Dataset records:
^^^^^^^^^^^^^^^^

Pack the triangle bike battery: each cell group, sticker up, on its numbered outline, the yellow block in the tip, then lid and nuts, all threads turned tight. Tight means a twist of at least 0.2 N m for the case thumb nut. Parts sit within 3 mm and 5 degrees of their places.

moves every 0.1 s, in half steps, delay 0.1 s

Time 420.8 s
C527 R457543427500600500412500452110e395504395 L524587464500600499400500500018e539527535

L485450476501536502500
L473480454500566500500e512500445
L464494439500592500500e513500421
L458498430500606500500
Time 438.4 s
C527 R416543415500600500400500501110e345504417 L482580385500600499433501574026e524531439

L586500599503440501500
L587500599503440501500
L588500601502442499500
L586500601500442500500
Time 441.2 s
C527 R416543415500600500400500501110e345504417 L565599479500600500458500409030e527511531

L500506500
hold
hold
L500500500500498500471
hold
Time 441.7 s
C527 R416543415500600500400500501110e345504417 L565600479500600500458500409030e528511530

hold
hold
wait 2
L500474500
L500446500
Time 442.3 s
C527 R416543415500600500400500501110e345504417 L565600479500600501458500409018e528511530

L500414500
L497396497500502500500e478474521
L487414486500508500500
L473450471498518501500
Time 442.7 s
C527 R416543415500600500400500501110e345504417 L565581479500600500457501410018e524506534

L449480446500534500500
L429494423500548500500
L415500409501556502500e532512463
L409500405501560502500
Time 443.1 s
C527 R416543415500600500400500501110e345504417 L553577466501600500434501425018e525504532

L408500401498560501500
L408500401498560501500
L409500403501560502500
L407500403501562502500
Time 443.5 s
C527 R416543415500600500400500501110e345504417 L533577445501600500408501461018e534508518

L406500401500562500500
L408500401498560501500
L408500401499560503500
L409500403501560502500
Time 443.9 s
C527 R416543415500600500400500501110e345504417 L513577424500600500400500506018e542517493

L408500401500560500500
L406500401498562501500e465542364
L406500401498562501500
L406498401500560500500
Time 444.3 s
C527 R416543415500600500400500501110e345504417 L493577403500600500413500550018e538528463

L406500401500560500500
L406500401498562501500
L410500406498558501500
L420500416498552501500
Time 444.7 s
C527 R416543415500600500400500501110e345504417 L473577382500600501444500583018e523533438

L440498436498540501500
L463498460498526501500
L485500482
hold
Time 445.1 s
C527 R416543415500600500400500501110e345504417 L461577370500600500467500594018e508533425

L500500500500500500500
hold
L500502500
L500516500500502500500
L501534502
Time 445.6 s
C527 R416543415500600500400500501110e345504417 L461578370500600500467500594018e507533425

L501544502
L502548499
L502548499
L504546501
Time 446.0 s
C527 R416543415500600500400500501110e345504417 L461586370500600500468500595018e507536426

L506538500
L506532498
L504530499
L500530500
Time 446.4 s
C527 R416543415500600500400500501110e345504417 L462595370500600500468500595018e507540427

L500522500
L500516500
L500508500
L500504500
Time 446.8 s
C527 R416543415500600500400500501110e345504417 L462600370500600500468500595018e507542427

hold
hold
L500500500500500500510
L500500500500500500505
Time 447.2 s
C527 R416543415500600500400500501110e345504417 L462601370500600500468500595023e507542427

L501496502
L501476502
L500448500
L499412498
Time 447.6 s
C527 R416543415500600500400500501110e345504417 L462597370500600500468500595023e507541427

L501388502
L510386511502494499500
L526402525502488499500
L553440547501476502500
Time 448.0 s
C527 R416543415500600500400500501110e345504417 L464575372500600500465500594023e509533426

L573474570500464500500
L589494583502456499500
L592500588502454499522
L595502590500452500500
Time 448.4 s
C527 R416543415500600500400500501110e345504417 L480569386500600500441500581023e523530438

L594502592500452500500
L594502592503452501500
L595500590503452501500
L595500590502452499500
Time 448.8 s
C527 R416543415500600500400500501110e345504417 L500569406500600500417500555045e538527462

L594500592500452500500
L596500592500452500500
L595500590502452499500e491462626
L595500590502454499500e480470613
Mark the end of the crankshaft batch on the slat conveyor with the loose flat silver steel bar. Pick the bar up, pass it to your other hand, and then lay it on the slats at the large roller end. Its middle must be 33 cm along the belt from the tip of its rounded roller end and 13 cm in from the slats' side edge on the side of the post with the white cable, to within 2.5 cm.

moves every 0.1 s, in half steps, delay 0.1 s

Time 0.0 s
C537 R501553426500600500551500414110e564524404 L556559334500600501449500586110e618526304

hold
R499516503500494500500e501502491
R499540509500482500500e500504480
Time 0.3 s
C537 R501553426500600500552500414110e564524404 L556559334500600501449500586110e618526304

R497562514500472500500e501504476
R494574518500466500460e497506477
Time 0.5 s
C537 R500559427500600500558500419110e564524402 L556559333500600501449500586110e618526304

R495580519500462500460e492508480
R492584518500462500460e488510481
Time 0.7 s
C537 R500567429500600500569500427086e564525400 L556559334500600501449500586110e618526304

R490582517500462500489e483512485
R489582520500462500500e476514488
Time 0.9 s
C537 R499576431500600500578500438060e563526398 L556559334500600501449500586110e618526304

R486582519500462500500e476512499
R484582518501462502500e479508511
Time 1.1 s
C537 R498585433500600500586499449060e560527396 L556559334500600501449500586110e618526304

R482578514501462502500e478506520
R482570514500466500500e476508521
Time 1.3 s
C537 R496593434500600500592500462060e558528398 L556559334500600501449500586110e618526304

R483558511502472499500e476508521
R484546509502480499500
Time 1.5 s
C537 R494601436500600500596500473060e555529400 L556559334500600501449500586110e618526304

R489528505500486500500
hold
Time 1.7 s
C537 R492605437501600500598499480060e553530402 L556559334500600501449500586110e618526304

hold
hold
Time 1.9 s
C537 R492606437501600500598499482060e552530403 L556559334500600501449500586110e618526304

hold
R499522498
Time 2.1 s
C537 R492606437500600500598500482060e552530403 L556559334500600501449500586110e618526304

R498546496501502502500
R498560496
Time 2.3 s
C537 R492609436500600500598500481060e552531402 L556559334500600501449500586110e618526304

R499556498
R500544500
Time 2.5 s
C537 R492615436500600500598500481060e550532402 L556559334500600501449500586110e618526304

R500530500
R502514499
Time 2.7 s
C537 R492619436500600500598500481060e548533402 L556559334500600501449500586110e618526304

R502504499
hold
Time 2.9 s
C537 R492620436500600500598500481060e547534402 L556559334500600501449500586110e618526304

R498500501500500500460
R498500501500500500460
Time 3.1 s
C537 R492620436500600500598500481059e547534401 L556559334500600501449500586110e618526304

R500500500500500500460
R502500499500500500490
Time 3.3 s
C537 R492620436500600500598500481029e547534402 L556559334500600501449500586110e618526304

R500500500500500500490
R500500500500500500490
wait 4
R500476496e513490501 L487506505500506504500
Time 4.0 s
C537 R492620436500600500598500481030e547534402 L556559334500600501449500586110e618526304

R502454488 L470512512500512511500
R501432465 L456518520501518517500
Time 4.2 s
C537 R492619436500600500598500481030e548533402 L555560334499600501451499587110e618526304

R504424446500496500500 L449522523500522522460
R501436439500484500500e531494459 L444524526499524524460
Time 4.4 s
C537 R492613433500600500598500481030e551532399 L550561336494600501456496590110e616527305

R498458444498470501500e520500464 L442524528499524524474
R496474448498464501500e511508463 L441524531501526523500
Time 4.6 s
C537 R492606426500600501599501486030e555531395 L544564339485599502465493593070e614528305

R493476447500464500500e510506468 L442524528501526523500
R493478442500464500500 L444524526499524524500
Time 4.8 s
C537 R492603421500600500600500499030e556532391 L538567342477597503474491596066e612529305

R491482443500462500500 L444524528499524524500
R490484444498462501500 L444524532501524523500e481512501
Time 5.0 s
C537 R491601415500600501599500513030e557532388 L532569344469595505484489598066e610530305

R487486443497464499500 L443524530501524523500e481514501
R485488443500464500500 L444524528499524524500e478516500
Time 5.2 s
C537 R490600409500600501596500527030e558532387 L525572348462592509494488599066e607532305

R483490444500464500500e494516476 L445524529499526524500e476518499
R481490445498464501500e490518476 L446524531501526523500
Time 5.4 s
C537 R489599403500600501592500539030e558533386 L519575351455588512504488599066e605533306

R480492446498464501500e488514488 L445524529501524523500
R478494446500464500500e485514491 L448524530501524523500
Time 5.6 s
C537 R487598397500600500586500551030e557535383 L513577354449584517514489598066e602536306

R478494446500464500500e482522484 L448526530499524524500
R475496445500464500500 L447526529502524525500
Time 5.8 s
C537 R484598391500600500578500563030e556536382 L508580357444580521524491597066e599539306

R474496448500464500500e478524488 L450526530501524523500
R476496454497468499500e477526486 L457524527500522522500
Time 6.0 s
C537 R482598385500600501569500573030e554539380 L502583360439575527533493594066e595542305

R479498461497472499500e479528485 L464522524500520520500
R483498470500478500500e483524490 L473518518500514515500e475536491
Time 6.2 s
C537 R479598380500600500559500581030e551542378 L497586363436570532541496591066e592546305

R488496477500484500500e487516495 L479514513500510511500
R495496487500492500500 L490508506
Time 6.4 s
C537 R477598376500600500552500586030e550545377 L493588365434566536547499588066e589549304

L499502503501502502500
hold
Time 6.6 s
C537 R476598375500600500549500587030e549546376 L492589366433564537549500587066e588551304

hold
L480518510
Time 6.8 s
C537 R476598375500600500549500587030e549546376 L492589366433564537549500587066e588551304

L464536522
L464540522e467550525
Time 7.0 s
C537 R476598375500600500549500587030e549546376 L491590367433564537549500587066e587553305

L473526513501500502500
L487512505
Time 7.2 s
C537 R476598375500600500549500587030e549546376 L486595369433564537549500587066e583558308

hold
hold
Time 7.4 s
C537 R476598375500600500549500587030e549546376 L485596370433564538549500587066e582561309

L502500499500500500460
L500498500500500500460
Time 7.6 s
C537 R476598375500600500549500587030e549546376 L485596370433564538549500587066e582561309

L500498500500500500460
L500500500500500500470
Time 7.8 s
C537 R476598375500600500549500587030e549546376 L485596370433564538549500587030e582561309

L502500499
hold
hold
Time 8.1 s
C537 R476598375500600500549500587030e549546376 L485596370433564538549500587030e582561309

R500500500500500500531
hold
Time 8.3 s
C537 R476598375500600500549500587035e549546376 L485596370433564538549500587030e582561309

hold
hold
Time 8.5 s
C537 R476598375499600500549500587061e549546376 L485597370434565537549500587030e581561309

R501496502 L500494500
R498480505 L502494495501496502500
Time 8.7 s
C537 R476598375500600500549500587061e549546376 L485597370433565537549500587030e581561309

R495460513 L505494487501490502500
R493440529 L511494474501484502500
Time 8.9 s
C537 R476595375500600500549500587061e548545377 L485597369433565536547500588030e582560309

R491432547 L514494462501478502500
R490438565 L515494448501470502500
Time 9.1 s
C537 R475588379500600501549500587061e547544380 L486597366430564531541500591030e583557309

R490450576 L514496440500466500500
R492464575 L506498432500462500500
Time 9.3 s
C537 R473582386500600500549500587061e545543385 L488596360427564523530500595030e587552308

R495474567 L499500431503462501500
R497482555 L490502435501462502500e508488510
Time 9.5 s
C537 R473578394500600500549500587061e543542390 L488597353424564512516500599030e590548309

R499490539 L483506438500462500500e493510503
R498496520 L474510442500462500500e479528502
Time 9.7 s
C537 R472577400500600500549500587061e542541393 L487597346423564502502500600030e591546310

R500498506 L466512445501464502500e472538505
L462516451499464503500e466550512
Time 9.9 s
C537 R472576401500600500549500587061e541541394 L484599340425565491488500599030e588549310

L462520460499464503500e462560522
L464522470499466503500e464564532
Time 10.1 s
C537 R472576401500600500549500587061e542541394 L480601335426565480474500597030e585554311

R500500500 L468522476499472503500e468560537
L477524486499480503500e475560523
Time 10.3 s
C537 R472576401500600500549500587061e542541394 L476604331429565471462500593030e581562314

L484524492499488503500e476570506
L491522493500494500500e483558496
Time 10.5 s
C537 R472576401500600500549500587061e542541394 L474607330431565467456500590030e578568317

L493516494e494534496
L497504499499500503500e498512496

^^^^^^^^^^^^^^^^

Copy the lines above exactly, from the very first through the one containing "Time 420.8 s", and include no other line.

Pack the triangle bike battery: each cell group, sticker up, on its numbered outline, the yellow block in the tip, then lid and nuts, all threads turned tight. Tight means a twist of at least 0.2 N m for the case thumb nut. Parts sit within 3 mm and 5 degrees of their places.

moves every 0.1 s, in half steps, delay 0.1 s

Time 420.8 s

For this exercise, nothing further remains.